Fixed Compensation (Director)
| Metric | FY2025 |
|---|---|
| Fees Earned or Paid in Cash ($) | 128,750 |
| Stock Awards (Grant-date fair value, $) | 92,560 |
| Stock Options (Grant-date fair value, $) | 92,488 |
| Total ($) | 313,798 |
Director retainer structure (for context in FY2025):
- Annual cash retainer $95,000; C&L member $10,000; C&L chair $22,500; N&G member $10,000; Investment member $7,500; plus other committee retainers where applicable .
Annual equity grant details (FY2025 cycle, granted July 15, 2024):
| Element | Grant Date | Quantity | Fair Value per Share | Exercise Price | Vesting | Notes |
|---|---|---|---|---|---|---|
| Time-Based RSUs | Jul 15, 2024 | 761 | $121.63 | N/A | Cliff vest at 1-year | Sales restricted during tenure except for taxes |
| Stock Options | Jul 15, 2024 | 3,351 | $27.60 | $121.63 | Cliff vest at 1-year | 7-year expected life; Black-Scholes inputs disclosed |
Performance Compensation (C&L Committee Oversight Signals)

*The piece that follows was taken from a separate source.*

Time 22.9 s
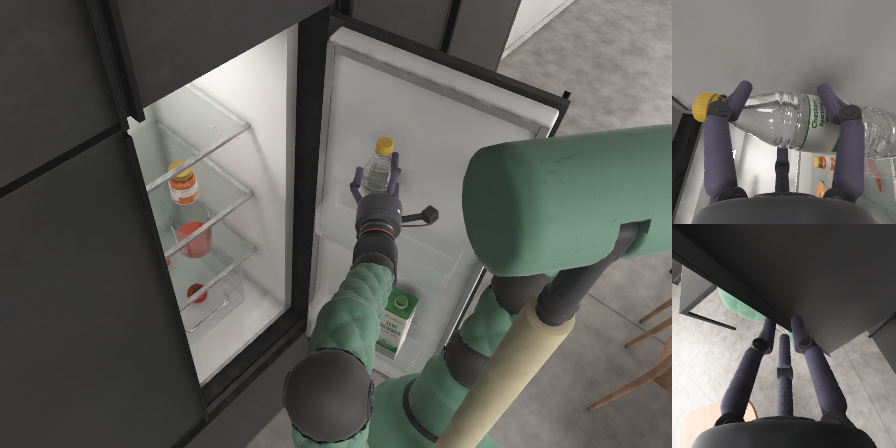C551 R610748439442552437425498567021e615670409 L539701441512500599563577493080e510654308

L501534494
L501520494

Paychex ties executive pay to performance; as C&L Chair, Doody oversees these structures:
| FY2025 Annual Incentive Metrics | Threshold | Target | Maximum | Achievement vs Target |
|---|---|---|---|---|
| Service revenue (YoY growth) | 1.2% | 5.5% | 7.6% | 100.0% |
| Operating income, net of certain items (YoY growth) | 2.4% | 6.6% | 8.8% | 99.3% |
| Annualized new business revenue | 2.0% | 4.0% | 7.2% | 0.0% (below threshold) |
Executive payout outcomes (illustrative alignment):
| Executive | Target Bonus (% of base) | Actual % of Base Earned | Actual Payout ($) |
|---|---|---|---|
| CEO (Gibson) | 150.0% | 106.4% | 957,375 |
| CFO (Schrader) | 100.0% | 71.5% | 357,500 |
Long-term incentives (FY2025 grants):
- Shift to 60% performance-based RSUs for CEO/CFO; 3-year performance period; rTSR ±25% modifier vs S&P 500; payout 0–200% of target .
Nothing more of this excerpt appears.